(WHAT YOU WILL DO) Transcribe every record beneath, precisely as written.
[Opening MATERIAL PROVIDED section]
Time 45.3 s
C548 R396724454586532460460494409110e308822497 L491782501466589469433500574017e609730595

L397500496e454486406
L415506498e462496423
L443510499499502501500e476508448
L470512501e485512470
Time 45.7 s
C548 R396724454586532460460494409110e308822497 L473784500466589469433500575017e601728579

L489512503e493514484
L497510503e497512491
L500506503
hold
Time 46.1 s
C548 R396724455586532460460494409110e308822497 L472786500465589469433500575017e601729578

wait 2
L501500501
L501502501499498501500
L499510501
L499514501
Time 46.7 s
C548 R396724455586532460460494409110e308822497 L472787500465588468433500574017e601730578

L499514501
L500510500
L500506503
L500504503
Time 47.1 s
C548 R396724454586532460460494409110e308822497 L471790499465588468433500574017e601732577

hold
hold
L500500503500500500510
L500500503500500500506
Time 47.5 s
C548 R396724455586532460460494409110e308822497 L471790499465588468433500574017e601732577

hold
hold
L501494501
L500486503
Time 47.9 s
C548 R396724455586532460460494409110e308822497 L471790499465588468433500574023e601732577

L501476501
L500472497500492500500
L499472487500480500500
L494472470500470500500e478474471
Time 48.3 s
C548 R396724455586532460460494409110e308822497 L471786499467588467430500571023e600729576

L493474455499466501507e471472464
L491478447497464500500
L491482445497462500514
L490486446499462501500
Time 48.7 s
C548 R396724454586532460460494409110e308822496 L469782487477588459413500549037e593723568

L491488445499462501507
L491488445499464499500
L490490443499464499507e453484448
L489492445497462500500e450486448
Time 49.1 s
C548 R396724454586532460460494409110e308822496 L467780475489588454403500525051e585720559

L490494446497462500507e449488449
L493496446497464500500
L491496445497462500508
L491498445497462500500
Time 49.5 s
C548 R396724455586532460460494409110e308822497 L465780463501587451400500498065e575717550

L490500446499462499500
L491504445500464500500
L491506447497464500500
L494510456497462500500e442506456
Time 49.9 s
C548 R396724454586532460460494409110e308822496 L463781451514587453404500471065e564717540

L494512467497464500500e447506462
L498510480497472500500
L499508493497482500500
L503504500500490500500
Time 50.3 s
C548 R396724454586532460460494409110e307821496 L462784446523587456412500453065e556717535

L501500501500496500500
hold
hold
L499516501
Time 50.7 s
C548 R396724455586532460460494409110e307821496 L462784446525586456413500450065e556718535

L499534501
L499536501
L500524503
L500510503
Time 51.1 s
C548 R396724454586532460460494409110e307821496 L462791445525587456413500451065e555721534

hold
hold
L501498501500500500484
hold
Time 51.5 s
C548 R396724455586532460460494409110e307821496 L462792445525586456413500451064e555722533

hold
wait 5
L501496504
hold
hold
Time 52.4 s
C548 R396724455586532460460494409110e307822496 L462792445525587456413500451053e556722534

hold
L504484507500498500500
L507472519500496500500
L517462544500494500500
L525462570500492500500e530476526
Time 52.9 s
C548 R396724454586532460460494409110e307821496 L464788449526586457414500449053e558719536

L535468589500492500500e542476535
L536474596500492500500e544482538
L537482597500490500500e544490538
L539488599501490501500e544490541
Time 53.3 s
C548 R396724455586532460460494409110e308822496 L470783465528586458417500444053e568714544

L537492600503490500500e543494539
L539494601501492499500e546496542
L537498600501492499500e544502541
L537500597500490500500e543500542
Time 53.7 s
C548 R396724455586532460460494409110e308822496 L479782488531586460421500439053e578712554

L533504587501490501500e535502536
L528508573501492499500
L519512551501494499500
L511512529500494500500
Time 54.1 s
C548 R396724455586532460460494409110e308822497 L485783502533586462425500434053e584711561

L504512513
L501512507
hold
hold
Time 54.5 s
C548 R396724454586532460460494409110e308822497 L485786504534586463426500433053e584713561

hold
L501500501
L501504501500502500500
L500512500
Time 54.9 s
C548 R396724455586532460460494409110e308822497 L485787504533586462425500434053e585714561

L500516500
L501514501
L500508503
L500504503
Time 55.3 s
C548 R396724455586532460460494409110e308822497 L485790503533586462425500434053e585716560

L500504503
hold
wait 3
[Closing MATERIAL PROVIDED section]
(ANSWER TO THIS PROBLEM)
Time 45.3 s
C548 R396724454586532460460494409110e308822497 L491782501466589469433500574017e609730595

L397500496e454486406
L415506498e462496423
L443510499499502501500e476508448
L470512501e485512470
Time 45.7 s
C548 R396724454586532460460494409110e308822497 L473784500466589469433500575017e601728579

L489512503e493514484
L497510503e497512491
L500506503
hold
Time 46.1 s
C548 R396724455586532460460494409110e308822497 L472786500465589469433500575017e601729578

wait 2
L501500501
L501502501499498501500
L499510501
L499514501
Time 46.7 s
C548 R396724455586532460460494409110e308822497 L472787500465588468433500574017e601730578

L499514501
L500510500
L500506503
L500504503
Time 47.1 s
C548 R396724454586532460460494409110e308822497 L471790499465588468433500574017e601732577

hold
hold
L500500503500500500510
L500500503500500500506
Time 47.5 s
C548 R396724455586532460460494409110e308822497 L471790499465588468433500574017e601732577

hold
hold
L501494501
L500486503
Time 47.9 s
C548 R396724455586532460460494409110e308822497 L471790499465588468433500574023e601732577

L501476501
L500472497500492500500
L499472487500480500500
L494472470500470500500e478474471
Time 48.3 s
C548 R396724455586532460460494409110e308822497 L471786499467588467430500571023e600729576

L493474455499466501507e471472464
L491478447497464500500
L491482445497462500514
L490486446499462501500
Time 48.7 s
C548 R396724454586532460460494409110e308822496 L469782487477588459413500549037e593723568

L491488445499462501507
L491488445499464499500
L490490443499464499507e453484448
L489492445497462500500e450486448
Time 49.1 s
C548 R396724454586532460460494409110e308822496 L467780475489588454403500525051e585720559

L490494446497462500507e449488449
L493496446497464500500
L491496445497462500508
L491498445497462500500
Time 49.5 s
C548 R396724455586532460460494409110e308822497 L465780463501587451400500498065e575717550

L490500446499462499500
L491504445500464500500
L491506447497464500500
L494510456497462500500e442506456
Time 49.9 s
C548 R396724454586532460460494409110e308822496 L463781451514587453404500471065e564717540

L494512467497464500500e447506462
L498510480497472500500
L499508493497482500500
L503504500500490500500
Time 50.3 s
C548 R396724454586532460460494409110e307821496 L462784446523587456412500453065e556717535

L501500501500496500500
hold
hold
L499516501
Time 50.7 s
C548 R396724455586532460460494409110e307821496 L462784446525586456413500450065e556718535

L499534501
L499536501
L500524503
L500510503
Time 51.1 s
C548 R396724454586532460460494409110e307821496 L462791445525587456413500451065e555721534

hold
hold
L501498501500500500484
hold
Time 51.5 s
C548 R396724455586532460460494409110e307821496 L462792445525586456413500451064e555722533

hold
wait 5
L501496504
hold
hold
Time 52.4 s
C548 R396724455586532460460494409110e307822496 L462792445525587456413500451053e556722534

hold
L504484507500498500500
L507472519500496500500
L517462544500494500500
L525462570500492500500e530476526
Time 52.9 s
C548 R396724454586532460460494409110e307821496 L464788449526586457414500449053e558719536

L535468589500492500500e542476535
L536474596500492500500e544482538
L537482597500490500500e544490538
L539488599501490501500e544490541
Time 53.3 s
C548 R396724455586532460460494409110e308822496 L470783465528586458417500444053e568714544

L537492600503490500500e543494539
L539494601501492499500e546496542
L537498600501492499500e544502541
L537500597500490500500e543500542
Time 53.7 s
C548 R396724455586532460460494409110e308822496 L479782488531586460421500439053e578712554

L533504587501490501500e535502536
L528508573501492499500
L519512551501494499500
L511512529500494500500
Time 54.1 s
C548 R396724455586532460460494409110e308822497 L485783502533586462425500434053e584711561

L504512513
L501512507
hold
hold
Time 54.5 s
C548 R396724454586532460460494409110e308822497 L485786504534586463426500433053e584713561

hold
L501500501
L501504501500502500500
L500512500
Time 54.9 s
C548 R396724455586532460460494409110e308822497 L485787504533586462425500434053e585714561

L500516500
L501514501
L500508503
L500504503
Time 55.3 s
C548 R396724455586532460460494409110e308822497 L485790503533586462425500434053e585716560

L500504503
hold
wait 3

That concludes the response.